On oriented graphs with minimal skew energy

TL;DR

This paper derives an integral formula for the skew energy of oriented graphs and identifies those with minimal skew energy among connected graphs with specified vertices and arcs, extending concepts from undirected graph energy.

Contribution

It introduces a new integral formula for skew energy and characterizes all minimal skew energy graphs within certain parameters, advancing the understanding of skew energy in oriented graphs.

Findings

Derived an integral formula for skew energy.

Identified all connected oriented graphs with minimal skew energy for given vertices and arcs.

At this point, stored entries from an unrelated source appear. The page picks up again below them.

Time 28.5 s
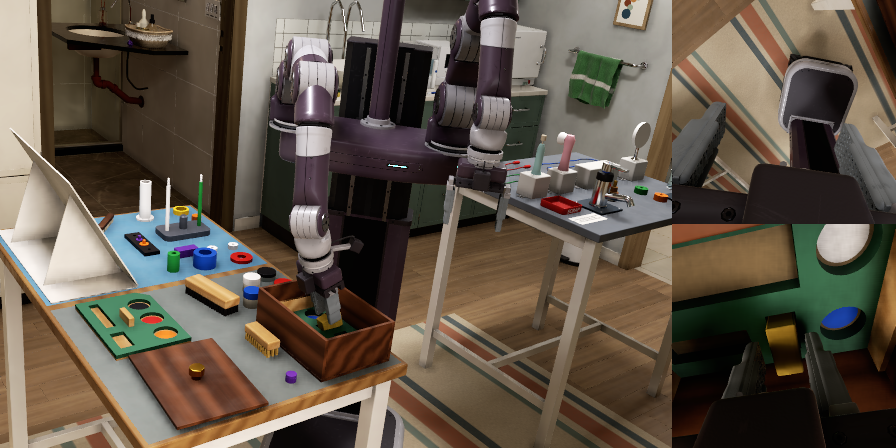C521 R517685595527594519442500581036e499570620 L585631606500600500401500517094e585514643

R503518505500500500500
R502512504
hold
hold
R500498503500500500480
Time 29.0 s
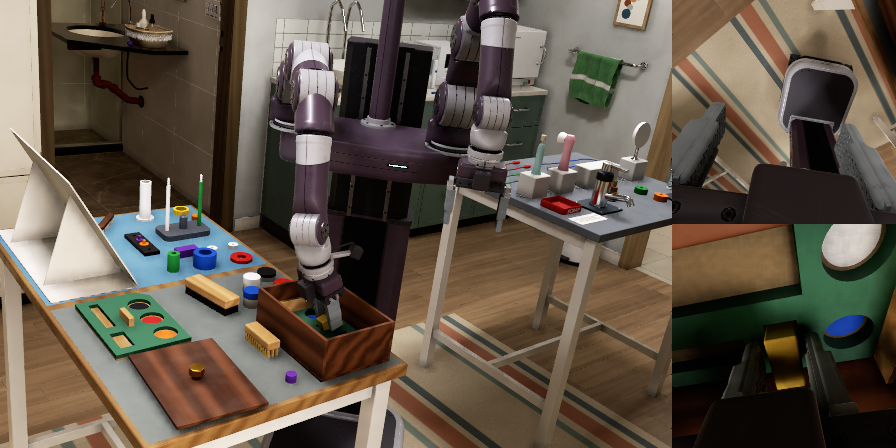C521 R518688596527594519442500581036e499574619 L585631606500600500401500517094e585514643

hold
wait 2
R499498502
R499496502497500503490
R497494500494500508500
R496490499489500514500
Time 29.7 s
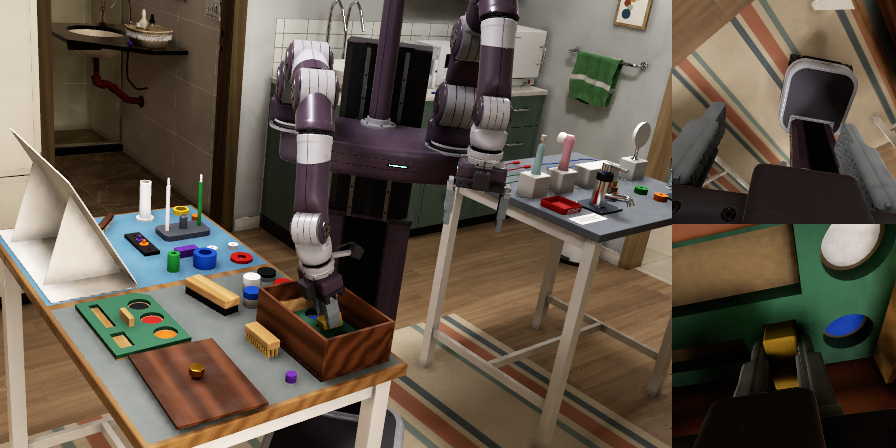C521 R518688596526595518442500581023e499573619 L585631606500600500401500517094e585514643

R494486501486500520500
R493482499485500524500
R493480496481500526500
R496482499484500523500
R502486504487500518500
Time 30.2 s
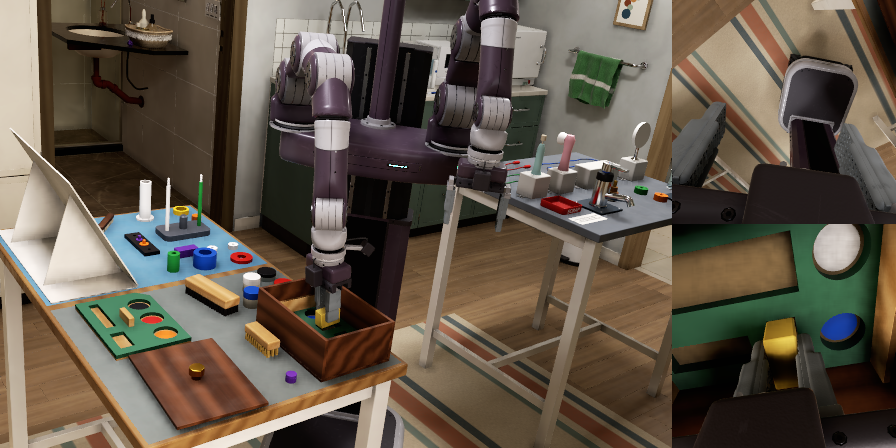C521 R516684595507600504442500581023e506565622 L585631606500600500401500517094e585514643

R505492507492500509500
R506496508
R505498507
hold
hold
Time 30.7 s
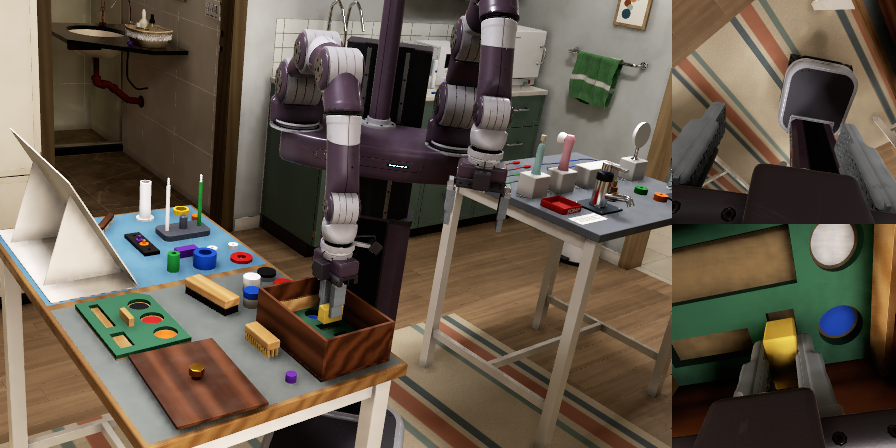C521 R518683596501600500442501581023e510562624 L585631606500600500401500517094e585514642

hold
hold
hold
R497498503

Extended the conjecture on graph energy to skew energy in oriented graphs.

Abstract

Let $S(G^\sigma)$ be the skew-adjacency matrix of an oriented graph $G^\sigma$. The skew energy of $G^\sigma$ is defined as the sum of all singular values of its skew-adjacency matrix $S(G^\sigma)$. In this paper, we first deduce an integral formula for the skew energy of an oriented graph. Then we determine all oriented graphs with minimal skew energy among all connected oriented graphs on $n$ vertices with $m \ (n\le m < 2(n-2))$ arcs, which is an analogy to the conjecture for the energy of undirected graphs proposed by Caporossi {\it et al.} [G. Caporossi, D. Cvetkovi$\acute{c}$, I. Gutman, P. Hansen, Variable neighborhood search for extremal graphs. 2. Finding graphs with external energy, J. Chem. Inf. Comput. Sci. 39 (1999) 984-996.]